For production, run a NetworkPolicy controller (Calico, Cilium, etc.) and add policies that match your trust model. A sensible baseline:

  • Agent pods can only reach the Ziti sidecar. No direct internet.
  • LLM Proxy can reach configured providers' egress IP ranges.
  • Platform services can only reach other in-cluster services and their configured databases / Redis.
  • OpenFGA is reachable only from the Authorization service.

Author these as NetworkPolicy manifests against your cluster — there are no canned ones in the bootstrap today.

Tune per-environment — DR replicas and observability tooling may need exceptions.

SSRF protection

The Media Proxy proxies external URLs on behalf of the browser (for inline images and media). To prevent SSRF, it blocks:

  • RFC 1918 ranges (10.0.0.0/8, 172.16.0.0/12, 192.168.0.0/16).
  • Link-local (169.254.0.0/16).
  • ULA (fc00::/7).
  • Configured allow/deny lists.

Custom Media Proxy filters live in mediaProxy.allowDeny in the chart.

Kubernetes hardening

  • Run platform services as non-root with read-only root filesystems. The chart defaults to this.
  • Use PodSecurityStandards: restricted on the agyn namespace.
  • Use runAsNonRoot with explicit user/group IDs.
  • Limit container capabilities (drop: ["ALL"]).
  • Use automountServiceAccountToken: false on pods that don't need K8s API access.

Agent pods need slightly more capability than platform services (they run user code). Still scope them — use a separate namespace (agyn-workloads) and a restricted ServiceAccount.

Vulnerability management

  • Subscribe to release notifications for agynio/* repositories.
  • Apply patch releases promptly. Security patches are flagged in release notes.
  • Run image vulnerability scans (Trivy, Snyk, your preferred scanner) on the platform images you pull. Most CVEs come from base images.

Audit log

For privileged actions:

  • Cluster admin grants/revokes.
  • Organization deletions.
  • App publications.
  • Configuration of LLM providers and credentials.
  • Secret writes.

The platform emits structured audit events. Ship them to your SIEM. See Logging & audit.

Multi-tenant isolation

The platform's authorization model isolates organizations by ReBAC. Concretely:

  • A user in org A cannot see org B's threads, agents, or runners — every API call is scoped by the organization the caller has membership in.
  • Apps installed in org A do not see org B's data.
  • Cluster admins can see all orgs by design — treat the cluster admin role as the most powerful role on the platform.
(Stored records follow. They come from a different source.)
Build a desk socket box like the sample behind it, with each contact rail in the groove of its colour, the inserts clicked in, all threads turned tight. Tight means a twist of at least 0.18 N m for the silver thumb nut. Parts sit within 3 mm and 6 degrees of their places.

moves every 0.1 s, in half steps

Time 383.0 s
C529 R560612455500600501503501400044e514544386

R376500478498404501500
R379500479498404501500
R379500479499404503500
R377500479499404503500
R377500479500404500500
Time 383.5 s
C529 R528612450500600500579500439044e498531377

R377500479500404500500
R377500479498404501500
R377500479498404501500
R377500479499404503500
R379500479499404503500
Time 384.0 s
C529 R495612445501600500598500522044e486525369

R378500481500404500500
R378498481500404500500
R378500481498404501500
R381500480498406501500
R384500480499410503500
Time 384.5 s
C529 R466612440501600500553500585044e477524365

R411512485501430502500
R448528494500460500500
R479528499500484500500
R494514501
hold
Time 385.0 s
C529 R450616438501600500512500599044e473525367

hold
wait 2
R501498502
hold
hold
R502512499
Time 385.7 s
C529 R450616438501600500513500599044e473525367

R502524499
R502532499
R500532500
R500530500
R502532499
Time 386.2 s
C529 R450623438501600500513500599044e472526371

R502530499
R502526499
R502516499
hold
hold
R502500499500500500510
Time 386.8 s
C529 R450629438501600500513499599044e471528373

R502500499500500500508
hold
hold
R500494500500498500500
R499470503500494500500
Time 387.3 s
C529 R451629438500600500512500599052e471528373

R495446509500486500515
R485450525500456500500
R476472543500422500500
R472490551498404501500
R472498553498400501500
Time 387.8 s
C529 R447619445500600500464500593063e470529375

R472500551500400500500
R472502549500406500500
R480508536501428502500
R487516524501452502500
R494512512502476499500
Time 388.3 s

Audit cluster admin holdership regularly.

Penetration testing

If you operate a high-stakes deployment, periodic third-party pentests are worth the cost. Focus areas:

  • Authentication and session management.
  • Authorization edge cases (especially around app installations and per-agent roles).
  • File upload and download (Media Proxy SSRF surface).
  • OpenZiti exposure (devices, port exposure).
  • Tracing data leakage (contexts contain anything in agent prompts).